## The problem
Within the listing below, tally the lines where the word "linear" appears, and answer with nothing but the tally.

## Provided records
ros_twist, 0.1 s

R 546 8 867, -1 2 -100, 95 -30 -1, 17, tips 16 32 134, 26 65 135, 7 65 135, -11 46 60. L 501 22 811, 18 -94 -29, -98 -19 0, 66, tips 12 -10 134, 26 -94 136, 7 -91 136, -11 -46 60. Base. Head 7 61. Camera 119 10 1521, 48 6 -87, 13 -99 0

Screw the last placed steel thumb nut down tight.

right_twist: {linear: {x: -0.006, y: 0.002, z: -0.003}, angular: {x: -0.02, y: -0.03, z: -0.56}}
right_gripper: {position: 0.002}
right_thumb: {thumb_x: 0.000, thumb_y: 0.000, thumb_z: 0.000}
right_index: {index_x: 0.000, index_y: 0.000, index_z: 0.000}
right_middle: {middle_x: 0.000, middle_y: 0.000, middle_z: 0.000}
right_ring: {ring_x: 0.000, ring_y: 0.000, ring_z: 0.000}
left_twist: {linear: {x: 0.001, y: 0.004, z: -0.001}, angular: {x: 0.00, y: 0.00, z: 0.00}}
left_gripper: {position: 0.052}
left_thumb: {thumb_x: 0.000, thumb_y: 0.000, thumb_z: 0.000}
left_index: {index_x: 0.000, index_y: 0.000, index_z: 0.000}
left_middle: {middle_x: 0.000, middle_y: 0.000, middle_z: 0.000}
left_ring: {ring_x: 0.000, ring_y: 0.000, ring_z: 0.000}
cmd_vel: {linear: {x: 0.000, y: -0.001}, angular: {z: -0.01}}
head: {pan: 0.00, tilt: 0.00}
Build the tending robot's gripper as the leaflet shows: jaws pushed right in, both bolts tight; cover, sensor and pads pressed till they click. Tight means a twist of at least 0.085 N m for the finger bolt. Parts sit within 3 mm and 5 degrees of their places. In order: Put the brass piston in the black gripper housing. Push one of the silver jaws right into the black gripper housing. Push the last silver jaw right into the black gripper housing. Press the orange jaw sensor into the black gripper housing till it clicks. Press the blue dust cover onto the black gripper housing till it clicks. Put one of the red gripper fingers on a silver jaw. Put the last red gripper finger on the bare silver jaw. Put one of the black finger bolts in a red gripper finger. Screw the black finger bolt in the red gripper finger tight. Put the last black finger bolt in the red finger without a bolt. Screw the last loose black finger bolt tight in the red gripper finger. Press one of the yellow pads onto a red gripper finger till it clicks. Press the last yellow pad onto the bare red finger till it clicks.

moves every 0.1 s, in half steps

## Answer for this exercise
3